Treibgesteuert heißt nicht zwingend, dass man antatscht und mehr.
Hthik
| #
@joey 4. August 2022 um 19:45
“MeToo halte ich in einigen Punkten für vergleichbar.”
Jedem steht seine Meinung zu, aber sachliche Gründen würden eine sachliche Diskussion ermöglichen.
“Nur kurz ein paar Stichworte: “warum erst jetzt”…”
Weil es der individuellen Entscheidung obliegt, ob man Übergriffe überhaupt zur Sprache bringt und wann. Im vorhergehenden Satz wurde aber noch behauptet “nicht recht glaubwürdig”. Was hat das damit zu tun, oder spielen wir hier lustiges Aneinanderreihen unzusammenhängender Sätze? Solche Partygames und Challenges kommen auf Youtube besser.
Hthik
| #
@Daniela 5. August 2022 um 12:21 | #
“Wer aber dringend Therapie bräuchte ist die Geschädigte, wegen Drogenproblem….”
Möglich, aber vielleicht ist das Problem auch sekundär zur Arbeitslosigkeit. Die Körper der Armen dem Kapital verfügbar zu machen ist die Ansicht des Systems. Prostitution eine erwünschte Erscheinung davon. Sonst wäre man schon längst Lauterbachs Vorschlag gefolgt, das nordische Modell einzuführen. Dass er sich damit nicht einmal in seiner Hartz-IV-Partei durchsetzen kann, erstaunt da nicht.
joey
| #
@R.G. ich glaube, genau das habe ich ausgedrückt. Der Familienvater und Weinstein sind zu Recht verknackt.
@Hthik: Metoo führt wohl ins offtopic. Vielleicht prostituiert sich in Regensburg bald wieder jemand, um Wettbewerber zu einem Grundstück auszustechen und beklagt sich anschließend über die schamlose Politik.
—
Zum Schluß versuche ich noch ein Augenzwinkern: der größte Fetisch aller Zeiten ist Neuschwanstein. Der Bauherr kam dann auch in eine Therapie und selbst heute würde jeder mit einer ähnlichen Idee medizinisch untersucht. Die ganze Welt aber kommt deswegen hierher und kriegt einen höheren Puls. Nur Architekturprofessoren, Naturschützer und sonstige “Inhaber des guten Geschmacks” finden das unmöglich.
Mr. B.
| #
Zu R.G.
5. August 2022 um 12:26 | #
“Professionelle VerkäuferInnen sexueller Leistungen müssen nicht alles machen, sie dürfen auswählen, was sie mit wem in welcher Umgebung machen möchten.”

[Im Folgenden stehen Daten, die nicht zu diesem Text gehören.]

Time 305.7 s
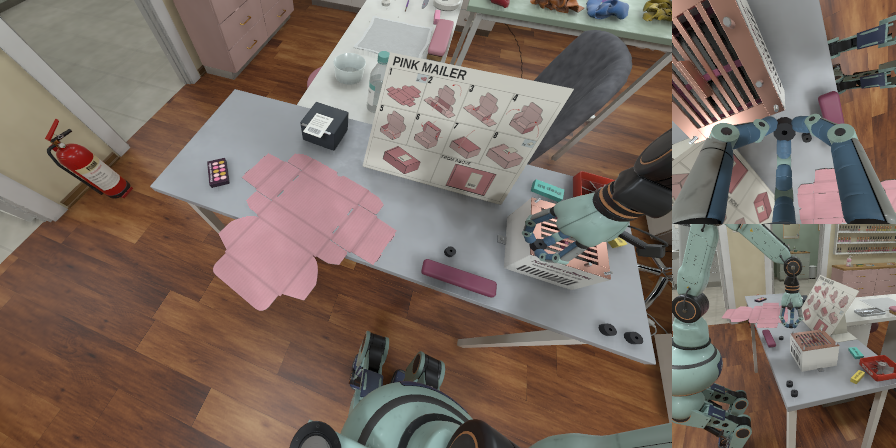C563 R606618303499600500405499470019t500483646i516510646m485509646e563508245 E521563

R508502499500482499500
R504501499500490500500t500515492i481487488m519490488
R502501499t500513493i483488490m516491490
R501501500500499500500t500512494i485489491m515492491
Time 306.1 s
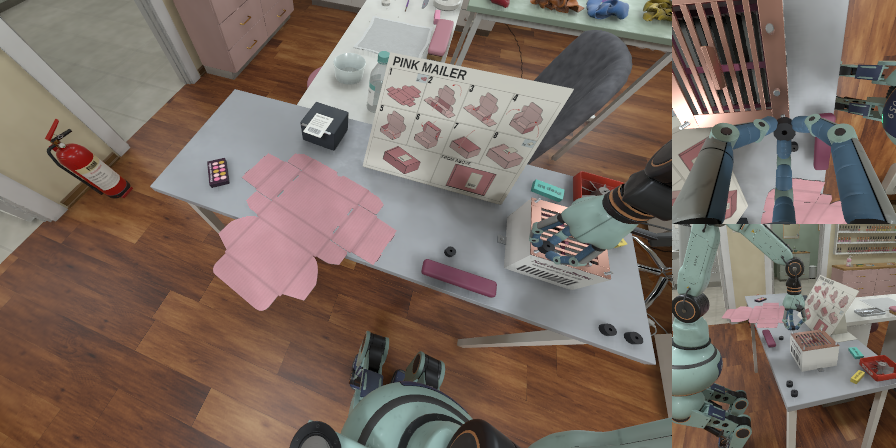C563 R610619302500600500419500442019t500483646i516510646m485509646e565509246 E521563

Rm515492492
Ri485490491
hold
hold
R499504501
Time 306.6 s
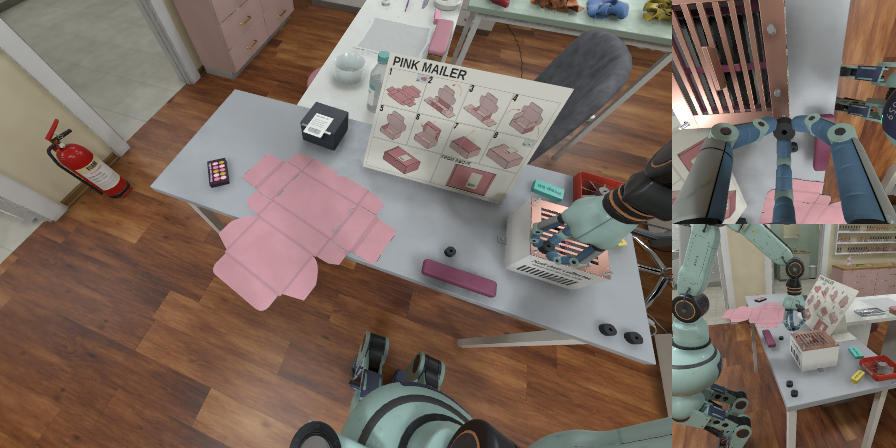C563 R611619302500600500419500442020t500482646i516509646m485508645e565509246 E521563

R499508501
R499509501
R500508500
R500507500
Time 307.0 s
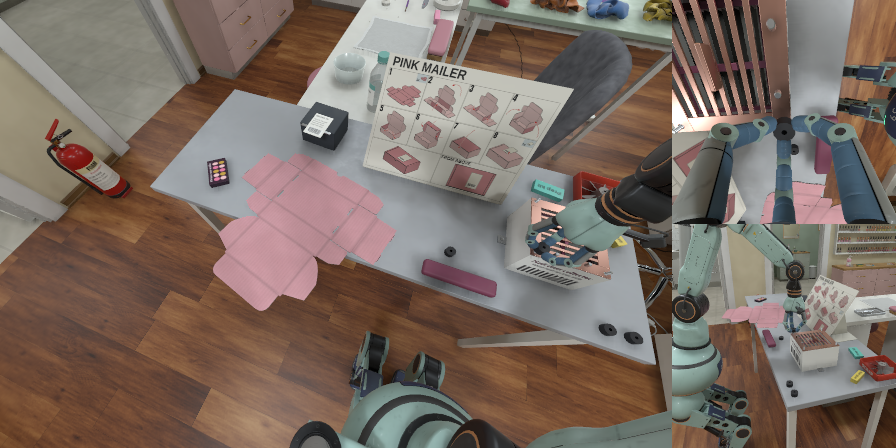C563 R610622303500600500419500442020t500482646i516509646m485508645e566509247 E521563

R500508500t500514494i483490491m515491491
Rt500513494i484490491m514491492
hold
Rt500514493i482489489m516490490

Da unterliegen Sie aber einem großen Irrglauben, wenn man Medienberichten z. B. über osteuropäische Frauen glauben darf.
Daniela
| #
@Hthik
5. August 2022 um 17:36 | #
“Möglich, aber vielleicht ist das Problem auch sekundär zur Arbeitslosigkeit. Die Körper der Armen dem Kapital verfügbar zu machen ist die Ansicht des Systems. …”
Es ist im Artikel nicht explizit erwähnt, ob primär Arbeitslosigkeit zur Sucht führte, oder primär die Sucht zur Arbeitslosigkeit. Also dürfte Ihre Theorie eine sehr gewagte sein. Das Menschen teils extrem, auch körperlich ausgebeutet werden, beschreibt sich sehr häufig, in der Gegenüberstellung des Verdienstes zur Arbeitsleistung.